The denominations of both citizen and foreign Christians in Kuwait include, but are not limited to, the following:

- 140,000 Catholics in Kuwait. There is a cathedral in Kuwait City, which belongs to the Vicariate Apostolic of Kuwait. The Catholic Vicariate is largely made up of Asians from the Malay-speaking countries (Malaysia, Brunei, Singapore, Indonesia), the Philippines, Sri Lanka, Bangladesh, India and Pakistan, and Arab Christians from Lebanon (Maronite and Melkite rites), Egypt (Coptic rite), Jordan, Palestine and Syria (Syriac and Melkite rites). Maronite Christians, mostly from Lebanon, also worship at the Catholic cathedral in Kuwait City. A small group of Catholics are from Europe and the Americas, as well as Greek Catholics.
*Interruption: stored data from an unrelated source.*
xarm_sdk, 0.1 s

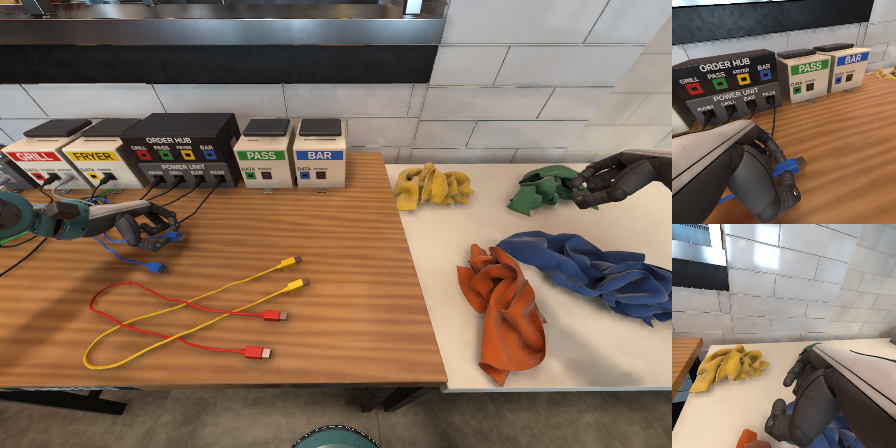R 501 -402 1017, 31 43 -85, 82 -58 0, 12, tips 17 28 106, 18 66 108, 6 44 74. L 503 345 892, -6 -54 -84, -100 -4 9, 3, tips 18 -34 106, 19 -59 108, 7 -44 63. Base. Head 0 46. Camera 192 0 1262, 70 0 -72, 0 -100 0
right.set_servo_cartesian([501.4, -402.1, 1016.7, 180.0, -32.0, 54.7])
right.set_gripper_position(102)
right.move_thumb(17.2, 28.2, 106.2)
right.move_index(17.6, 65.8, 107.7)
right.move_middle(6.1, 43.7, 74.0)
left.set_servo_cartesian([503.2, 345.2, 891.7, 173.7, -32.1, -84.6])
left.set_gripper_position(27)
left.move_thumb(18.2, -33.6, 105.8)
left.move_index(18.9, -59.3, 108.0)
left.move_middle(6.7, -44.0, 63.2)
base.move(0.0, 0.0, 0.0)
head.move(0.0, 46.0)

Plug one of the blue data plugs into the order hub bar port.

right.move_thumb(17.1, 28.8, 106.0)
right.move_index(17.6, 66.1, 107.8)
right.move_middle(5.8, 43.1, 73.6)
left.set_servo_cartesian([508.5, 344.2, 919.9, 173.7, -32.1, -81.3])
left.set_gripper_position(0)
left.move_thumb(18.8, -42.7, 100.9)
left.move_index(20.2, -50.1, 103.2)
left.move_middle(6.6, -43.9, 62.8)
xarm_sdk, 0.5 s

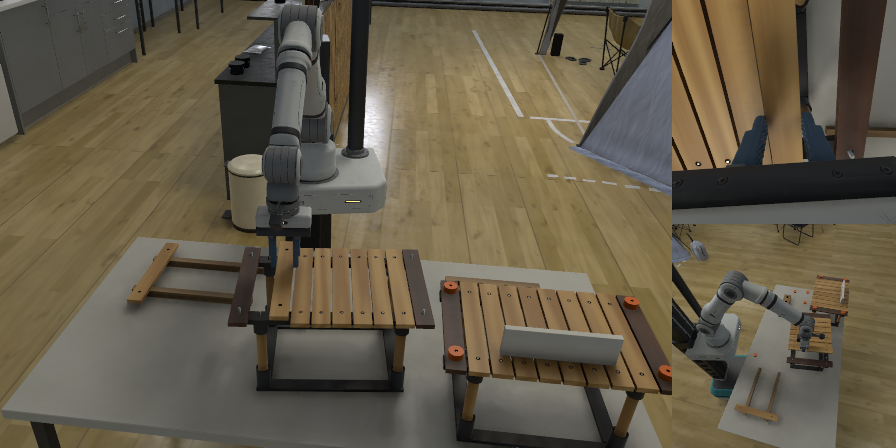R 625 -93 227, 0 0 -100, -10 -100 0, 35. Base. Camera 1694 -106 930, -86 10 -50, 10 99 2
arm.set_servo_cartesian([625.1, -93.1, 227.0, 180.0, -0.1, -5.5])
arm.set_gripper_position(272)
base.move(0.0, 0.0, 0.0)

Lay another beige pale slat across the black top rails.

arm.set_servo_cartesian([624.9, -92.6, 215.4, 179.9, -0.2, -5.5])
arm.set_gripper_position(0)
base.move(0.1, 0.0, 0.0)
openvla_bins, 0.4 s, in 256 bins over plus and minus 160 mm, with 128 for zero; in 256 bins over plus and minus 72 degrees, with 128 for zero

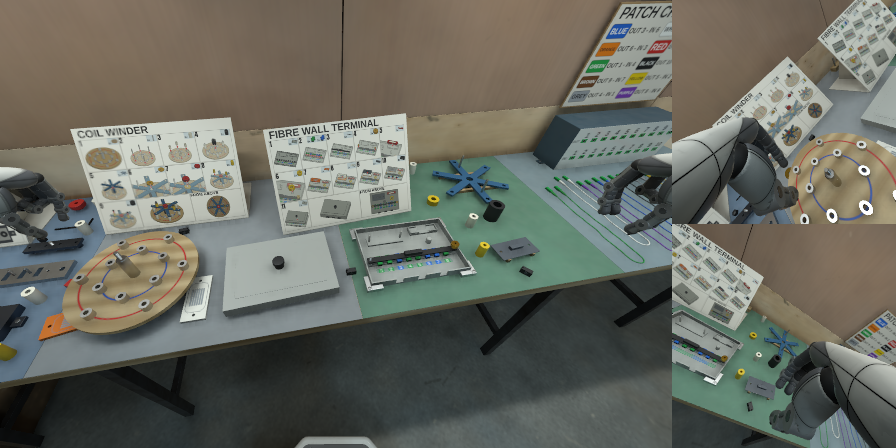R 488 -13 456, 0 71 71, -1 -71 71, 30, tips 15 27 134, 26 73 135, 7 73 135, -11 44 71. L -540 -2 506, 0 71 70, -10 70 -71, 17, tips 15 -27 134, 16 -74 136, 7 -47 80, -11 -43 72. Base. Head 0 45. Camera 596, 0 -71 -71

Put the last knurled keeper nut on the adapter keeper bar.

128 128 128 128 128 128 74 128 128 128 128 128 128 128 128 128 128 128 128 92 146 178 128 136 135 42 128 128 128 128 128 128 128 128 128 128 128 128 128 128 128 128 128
- 200,000 Orthodox Christians, at least. The Greek Orthodox Church has about 3,500 members, while the Armenian Orthodox Church has about 4,000 members. The Coptic Orthodox Church has about 60,000 members. Totals for both the Greek Catholic (Eastern Rite) Church membership and Indian Orthodox Church membership are more than 60,000. The Ethiopian and Russian Orthodox Churches have a membership of 70,000. The Mar Thoma Syrian Church has a membership of about 40,000. The Syrian Orthodox Church has a membership of about 20,000. So, Chalcedonian Orthodox (AKA Eastern Orthodox) are members of the Greek and Russian Churches, while the rest are non-Chalcedonian Christians.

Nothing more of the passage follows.